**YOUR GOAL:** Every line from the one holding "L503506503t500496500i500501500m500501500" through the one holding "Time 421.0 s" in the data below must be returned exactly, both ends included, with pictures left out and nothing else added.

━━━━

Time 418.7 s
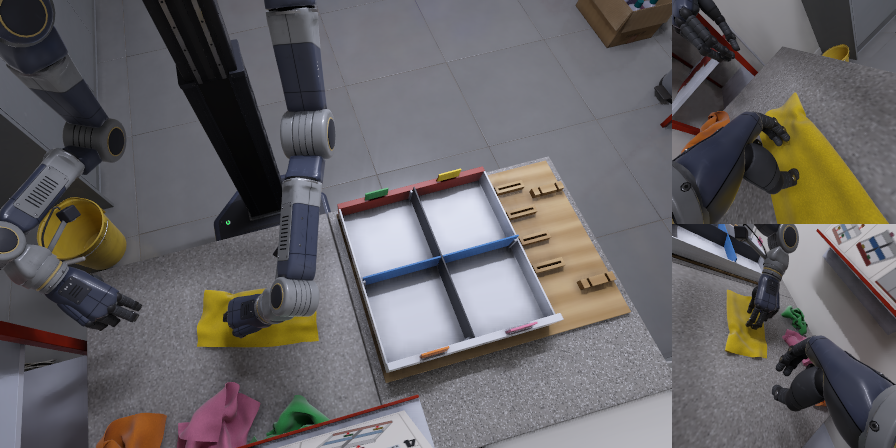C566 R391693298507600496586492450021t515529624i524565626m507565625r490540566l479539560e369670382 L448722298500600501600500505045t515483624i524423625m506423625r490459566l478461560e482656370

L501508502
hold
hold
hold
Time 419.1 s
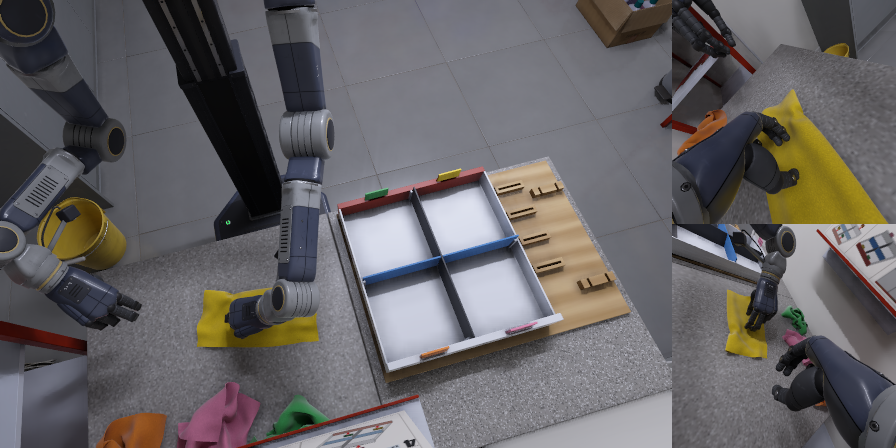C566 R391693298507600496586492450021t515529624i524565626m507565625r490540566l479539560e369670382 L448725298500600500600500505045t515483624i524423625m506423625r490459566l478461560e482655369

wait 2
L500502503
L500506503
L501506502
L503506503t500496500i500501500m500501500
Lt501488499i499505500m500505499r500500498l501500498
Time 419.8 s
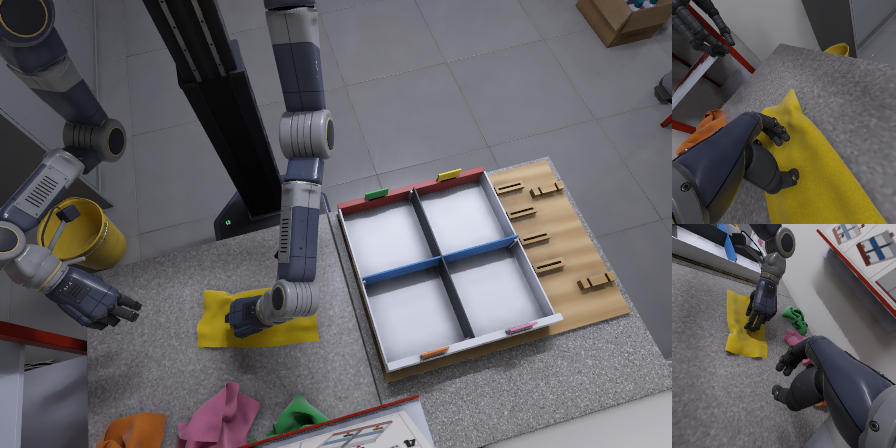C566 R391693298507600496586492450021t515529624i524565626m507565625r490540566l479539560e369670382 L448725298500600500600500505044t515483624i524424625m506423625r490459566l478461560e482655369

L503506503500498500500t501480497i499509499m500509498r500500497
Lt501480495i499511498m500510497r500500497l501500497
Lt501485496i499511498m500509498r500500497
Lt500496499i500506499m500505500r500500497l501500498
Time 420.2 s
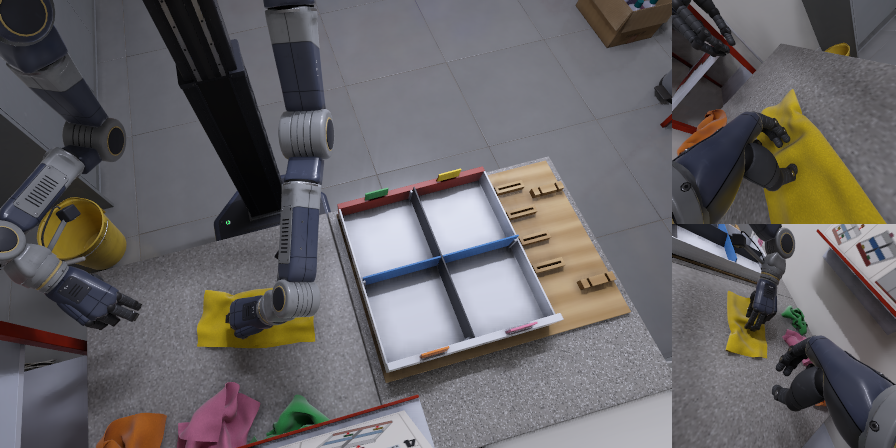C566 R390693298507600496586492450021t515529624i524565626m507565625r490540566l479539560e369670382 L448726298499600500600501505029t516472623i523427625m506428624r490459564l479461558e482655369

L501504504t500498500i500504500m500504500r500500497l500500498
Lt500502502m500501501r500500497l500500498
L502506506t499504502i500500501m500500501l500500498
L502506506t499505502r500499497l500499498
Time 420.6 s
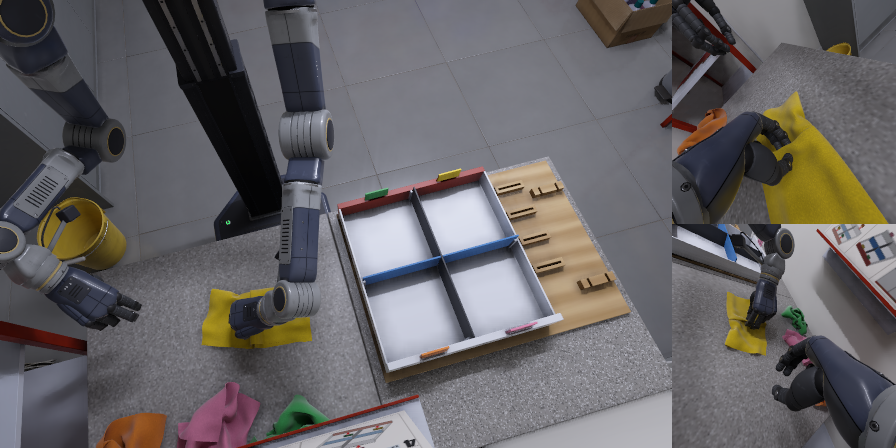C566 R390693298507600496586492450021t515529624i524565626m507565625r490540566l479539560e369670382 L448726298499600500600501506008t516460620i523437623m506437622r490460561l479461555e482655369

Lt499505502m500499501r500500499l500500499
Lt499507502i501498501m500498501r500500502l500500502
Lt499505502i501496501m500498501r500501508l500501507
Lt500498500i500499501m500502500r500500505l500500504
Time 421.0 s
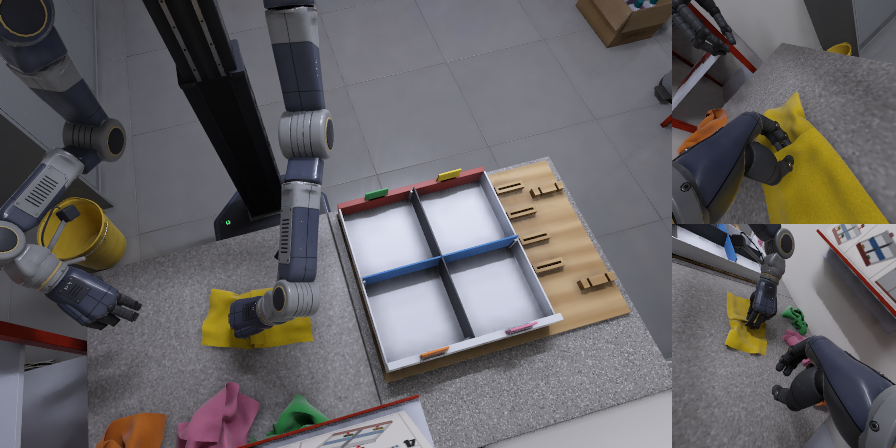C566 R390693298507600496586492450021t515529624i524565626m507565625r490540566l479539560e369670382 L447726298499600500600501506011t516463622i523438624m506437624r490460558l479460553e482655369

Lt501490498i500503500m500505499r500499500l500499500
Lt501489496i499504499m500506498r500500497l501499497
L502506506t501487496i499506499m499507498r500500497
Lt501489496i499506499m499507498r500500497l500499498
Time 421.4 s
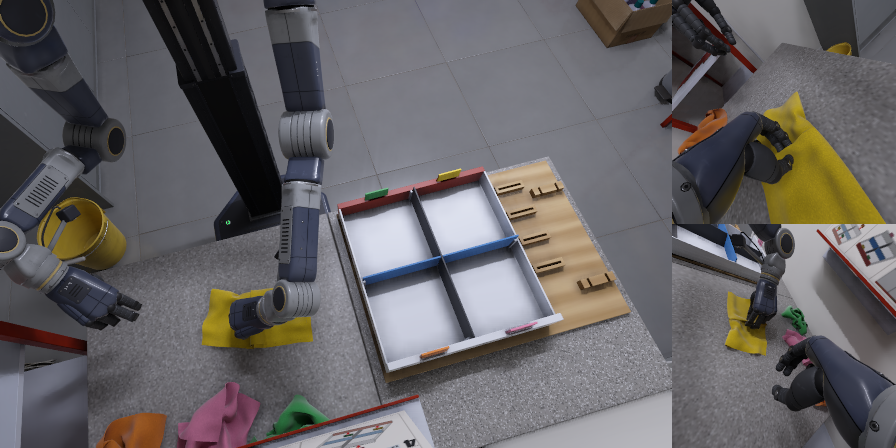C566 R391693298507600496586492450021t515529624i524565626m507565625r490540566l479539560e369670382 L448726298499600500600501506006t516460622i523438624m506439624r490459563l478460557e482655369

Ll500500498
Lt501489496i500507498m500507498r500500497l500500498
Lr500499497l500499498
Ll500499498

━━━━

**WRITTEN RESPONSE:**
L503506503t500496500i500501500m500501500
Lt501488499i499505500m500505499r500500498l501500498
Time 419.8 s
C566 R391693298507600496586492450021t515529624i524565626m507565625r490540566l479539560e369670382 L448725298500600500600500505044t515483624i524424625m506423625r490459566l478461560e482655369

L503506503500498500500t501480497i499509499m500509498r500500497
Lt501480495i499511498m500510497r500500497l501500497
Lt501485496i499511498m500509498r500500497
Lt500496499i500506499m500505500r500500497l501500498
Time 420.2 s
C566 R390693298507600496586492450021t515529624i524565626m507565625r490540566l479539560e369670382 L448726298499600500600501505029t516472623i523427625m506428624r490459564l479461558e482655369

L501504504t500498500i500504500m500504500r500500497l500500498
Lt500502502m500501501r500500497l500500498
L502506506t499504502i500500501m500500501l500500498
L502506506t499505502r500499497l500499498
Time 420.6 s
C566 R390693298507600496586492450021t515529624i524565626m507565625r490540566l479539560e369670382 L448726298499600500600501506008t516460620i523437623m506437622r490460561l479461555e482655369

Lt499505502m500499501r500500499l500500499
Lt499507502i501498501m500498501r500500502l500500502
Lt499505502i501496501m500498501r500501508l500501507
Lt500498500i500499501m500502500r500500505l500500504
Time 421.0 s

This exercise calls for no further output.